In an interview on the March 11, 2011 edition of Bill Simmons' podcast, "The B.S. Report", Jackie MacMullan reported that the fines were never actually collected from the players.

After the incident became public, Olson was subjected to harassment by fans of the Patriots. Her tires were slashed, she received hate mail and death threats, and her apartment was burglarized. The Herald's then owner, News Corporation, offered to transfer her to Sydney, Australia, where she worked for The Daily Telegraph and the Sydney Morning Herald.

On April 25, 1991, Olson filed a lawsuit in Massachusetts state court against the Patriots, Kiam, Sullivan, Oldham, and the three players (Mowatt, Timpson, and Perryman), alleging violations of her civil rights, sexual harassment, intentional infliction of emotional distress, and intentional damage to her professional reputation. On February 24, 1992, her attorney said that Olson had settled the lawsuit on undisclosed terms.

==Return to the United States==
In 1998, Olson returned to the United States to be with her gravely ill father and took a position with the New York Daily News.

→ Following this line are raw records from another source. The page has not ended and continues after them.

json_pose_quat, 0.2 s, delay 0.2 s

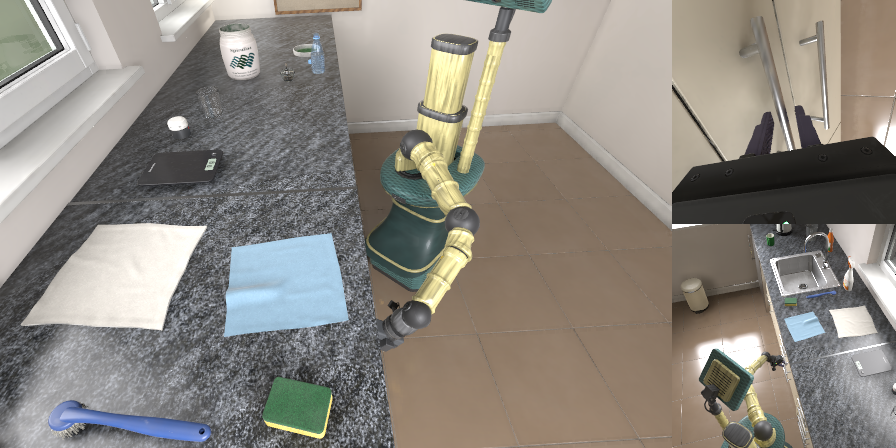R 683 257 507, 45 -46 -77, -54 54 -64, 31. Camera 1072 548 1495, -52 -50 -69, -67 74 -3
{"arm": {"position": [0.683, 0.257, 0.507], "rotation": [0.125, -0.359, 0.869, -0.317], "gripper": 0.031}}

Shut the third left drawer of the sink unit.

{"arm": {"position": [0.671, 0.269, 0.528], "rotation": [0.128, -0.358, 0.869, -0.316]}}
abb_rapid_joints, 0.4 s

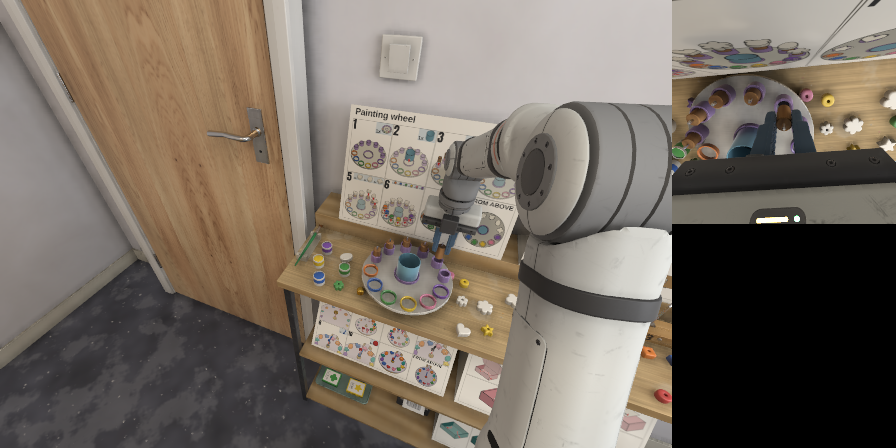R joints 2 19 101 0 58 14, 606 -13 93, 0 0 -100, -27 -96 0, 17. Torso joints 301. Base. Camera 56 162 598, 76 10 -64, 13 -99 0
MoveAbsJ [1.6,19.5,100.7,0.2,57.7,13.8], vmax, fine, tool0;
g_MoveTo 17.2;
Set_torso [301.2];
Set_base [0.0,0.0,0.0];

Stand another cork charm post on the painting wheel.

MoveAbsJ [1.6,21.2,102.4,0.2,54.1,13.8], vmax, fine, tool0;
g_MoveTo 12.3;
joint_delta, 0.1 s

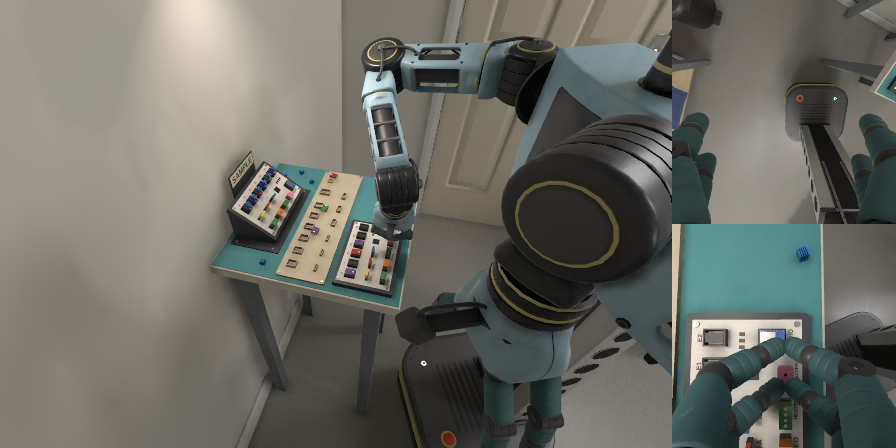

Later that year, Olson and Sam Marchiano were reportedly subjected to a profanity-laced verbal tirade by New York Yankees pitcher David Wells when they approached him at his home to comment on his sudden trade to the Toronto Blue Jays for Roger Clemens. David Cone, Wells's teammate, gave Olson and Marchiano Wells's address. Olson later wrote a column apologizing to Wells for coming to his house during what was such an emotional time.

Olson worked as a sports columnist for the Daily News for ten years. She later was a columnist for the FanHouse sports website, and then a columnist for Sporting News. As of 2013, she was working as a freelance writer.

She won numerous writing awards during her time with the Daily News, including "Best Sports Reporting" by the Society of Professional Journalists. She is a frequent guest speaker at schools and colleges, and active in public schools' mentoring program for girls who hope to study journalism.

In 2011, Northern Arizona University's School of Communication awarded Olson its Eunson Alumni Achievement Award.

In 2013, the Association for Women in Sports Media, at its 25th convention, awarded Olson its Mary Garber Pioneer Award.

==Popular culture==
In 2013, Olson's incident with the Patriots was addressed in the documentary Let Them Wear Towels, part of ESPN Films' Nine for IX series that commemorated the 40th anniversary of the enactment of Title IX. The documentary was about female sportswriters' struggles to gain access to male locker rooms in order to be able to do their jobs. Archival footage of Olson was used in the film, but Olson herself declined to participate in it.

Olson's ordeal was mentioned (although without her name, referring to her only as "a Boston Globe reporter") in the Sports Night Season One episode "Mary Pat Shelby," in which Natalie Hurley was assaulted in a locker room by football star Christian Patrick.